Take a deep breath, America.

You made it by the skin of your teeth.

All that gut-wrenching worry. All the fears about a potential coup. All Trump’s challenges to the legitimacy of the electoral process, all the court cases, all the hate-mongering. So far it’s come to nothing.

So breathe a sigh of relief, and take a moment to celebrate, and enjoy the sight of the worst president in the history of the USA being forced to leave the White House.

Just don’t get too worked up about the resilience of US democracy, because not only is it seriously compromised in lots of ways, but the challenges to it also look set to get worse.

And don’t crow too much about the defeat of the Republicans, because the GOP is still committed to Trumpism in a big way.

And of course, don’t get the idea that the threat posed by fascism has gone away. It may have receded somewhat for the time being, but it’s going to take more than a middle-of-the-road neoliberal Democratic president to really face it down.

But for now, let’s just breathe, and savour the here and now.

I guess the surprising thing is not that Joe Biden won both the popular vote and the electoral college vote, but that the US electoral system was still capable of delivering a victory to the Democrats at all. Not only have Republican governments at both state and federal level been consistently sabotaging the electoral process for decades, not only have millions been disenfranchised or otherwise denied access to voting, but Trump’s game plan to rig the elections has been on public display for most of his term.

His first move was to pack the Supreme Court in the expectation that election-related lawsuits would get tossed up there for adjudication.

His second move was to defund the entire US postal system, sabotaging the mechanisms of postal voting to discredit the postal vote itself.

His third was to call foul on the electoral process, as soon as he figured he was losing.

His fourth has been to delegitimize the incoming administration, effectively setting up a Dolchstosslegende – a stab-in-the-back legend featuring himself as an unjustly deposed king, ah sorry, I mean president.

The fact that the electoral system delivered in spite of all that is a tribute to all the honest officials and election workers involved in the process.

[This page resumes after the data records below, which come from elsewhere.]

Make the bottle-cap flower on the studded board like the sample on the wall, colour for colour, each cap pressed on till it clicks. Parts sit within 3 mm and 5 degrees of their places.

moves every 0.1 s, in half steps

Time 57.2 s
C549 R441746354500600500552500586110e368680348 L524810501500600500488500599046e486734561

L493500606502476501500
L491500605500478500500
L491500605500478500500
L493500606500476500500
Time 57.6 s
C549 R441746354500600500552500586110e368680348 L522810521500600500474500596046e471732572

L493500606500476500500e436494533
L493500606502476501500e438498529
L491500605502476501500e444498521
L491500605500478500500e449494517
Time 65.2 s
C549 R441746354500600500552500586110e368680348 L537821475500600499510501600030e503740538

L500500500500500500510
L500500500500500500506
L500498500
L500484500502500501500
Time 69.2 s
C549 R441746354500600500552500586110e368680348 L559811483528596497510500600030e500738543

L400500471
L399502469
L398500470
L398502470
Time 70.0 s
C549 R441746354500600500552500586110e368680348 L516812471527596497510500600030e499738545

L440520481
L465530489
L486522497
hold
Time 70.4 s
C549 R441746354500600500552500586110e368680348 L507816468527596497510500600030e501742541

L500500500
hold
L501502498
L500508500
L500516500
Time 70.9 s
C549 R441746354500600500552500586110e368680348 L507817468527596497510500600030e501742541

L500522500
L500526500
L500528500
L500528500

But make no mistake, even in technical terms, American democracy is in deep shit. In a recent article, journalist Ed Pilkington identified the five main areas of concern as: the electoral college, voter suppression, the structure of the Senate (“an outdated, racist, Jim Crow-relic meant to enshrine white landowner power in our government”), the politicisation of the judiciary, and redistricting, aka gerrymandering. It’s an article that makes for bitter reading, and is a measure of the work that needs to be done over the next four years.

But what does it mean to have a two-party democracy, in which one of the parties has declared the system bankrupt?

The Republicans have been in culture war mode for years already. Now, however, they have upped the ante, and moved into a different gear altogether. Now, after years of using every dirty trick in the book to hang on to power, they have declared the process of democracy to be corrupt, and have publicly branded the president-elect as a crook, a liar and a cheat. Of course, they will participate to the extent that they are able to wield a degree of power, e.g. in the Senate. But what they are saying publicly is that the election was stolen. That is not the voice of gracious defeat. That is fighting talk.  Republicans are no longer talking about draining the swamp. They have basically committed to a vision of the future in which American democracy needs to be swept away and radically reshaped to serve the interests of white supremacy, Christian fundamentalism, heteropatriarchy and the 1 percent. As long as Trump was president, this openly antidemocratic aspect of Republican policy was sidelined. Now, with the Democrats ascendant, it has emerged into the open. It is a psychological – and political –  barrier which has been crossed. The Republicans are on a civil war footing.

Trump’s lawyer Sidney Powell was recently quoted as saying: “We have no idea how many Democratic officials paid to have the election rigged in their favor…This is a massive, well-coordinated effort. It is the 1775 of our generation and beyond”. In case you missed the historical reference, 1775 was the start of the American Revolutionary War, aka the War of Independence.

And as for the future of democracy, Utah GOP Senator Mike Lee recently tweeted that “democracy isn’t the objective” of the US political system, “liberty, peace, and prosperity are”.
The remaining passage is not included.